Ideally it would be a Jew, the lawyer thought again. Aside from the shame and the fear that his wife’s betrayal would become the topic of the day among his peers, the lawyer hated the fact that his wife was cheating on him with someone who read books. The ancient smell of the pages told him that while he had read The Kreutzer Sonata by chance, her lover, whomever he might be, had read it long before. The lover, who had seemed like a bloodthirsty wolf seeking nothing but the lawyer’s humiliation, now seemed bookish, bespectacled, sensitive, and gentle, the kind of man who listened carefully to the lawyer’s wife, understood her, supported her, embraced her. The lawyer no longer saw her in the middle of wild unabashed lovemaking. Instead she ran to her lover and took refuge in his arms while he stroked her back.

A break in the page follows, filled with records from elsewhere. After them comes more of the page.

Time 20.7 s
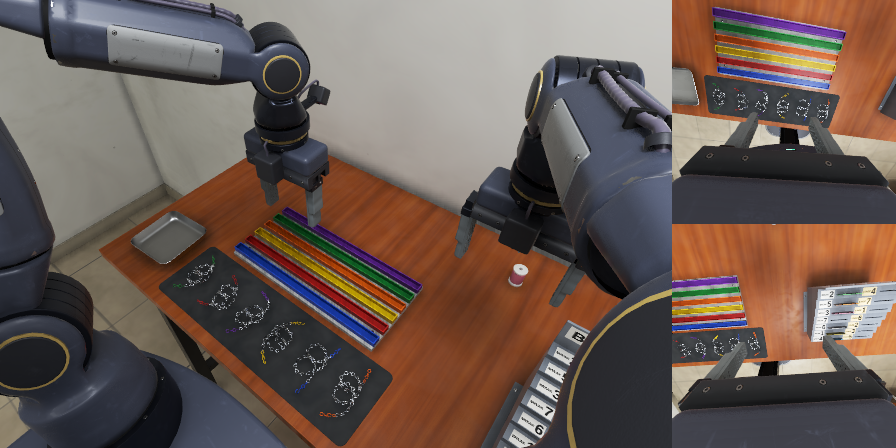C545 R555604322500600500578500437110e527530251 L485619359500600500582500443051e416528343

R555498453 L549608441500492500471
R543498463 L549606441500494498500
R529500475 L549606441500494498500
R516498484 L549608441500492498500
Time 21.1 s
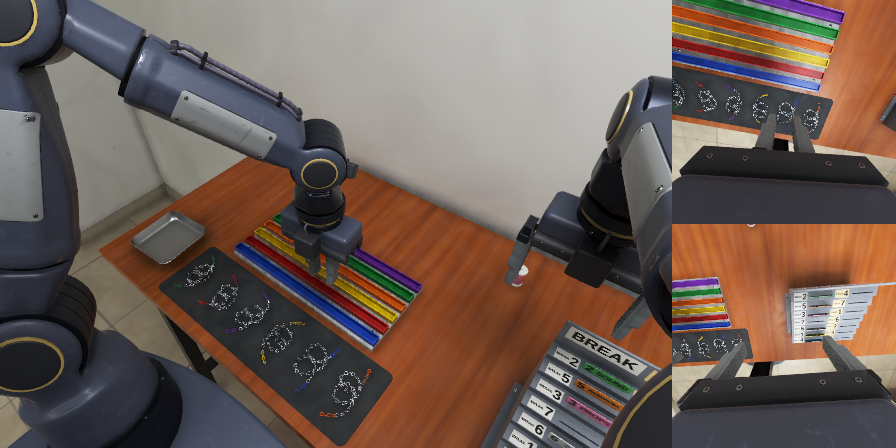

The lawyer, unable to remember the last time he’d felt tears on his cheeks, cried himself to sleep on his desk.

TUNA SANDWICH

He woke up to the sound of the phone. The office was dark and it took him a few moments to figure out where he was. He turned on the reading lamp above his desk, looked at the clock on the wall, and saw that it was already after six.

“I don’t believe it,” his wife said, when he answered the phone. “Are you still at work?”

“I fell asleep,” he said. “I still have some more work to do.”

“It’s Friday. The kids have been asking for you all day. Enough with the work, you’re killing yourself.”

“Okay,” the lawyer said. “I’ll be home soon.”

“Soon doesn’t matter,” she said, “I’m late. I’m going to send the kids over to Nili’s, all right?”

“Okay,” he said. “I’ll pick them up if I get home before you. How long do you think you’re going to be at Diana’s?”

“No more than an hour,” she said. “I’ll call and see where you are when I’m done there, okay?”

“Sure,” he said. “Sounds good.”

“Have you eaten?”

“Yes,” the lawyer said, recalling that since the previous night’s dinner he hadn’t had a thing besides coffee.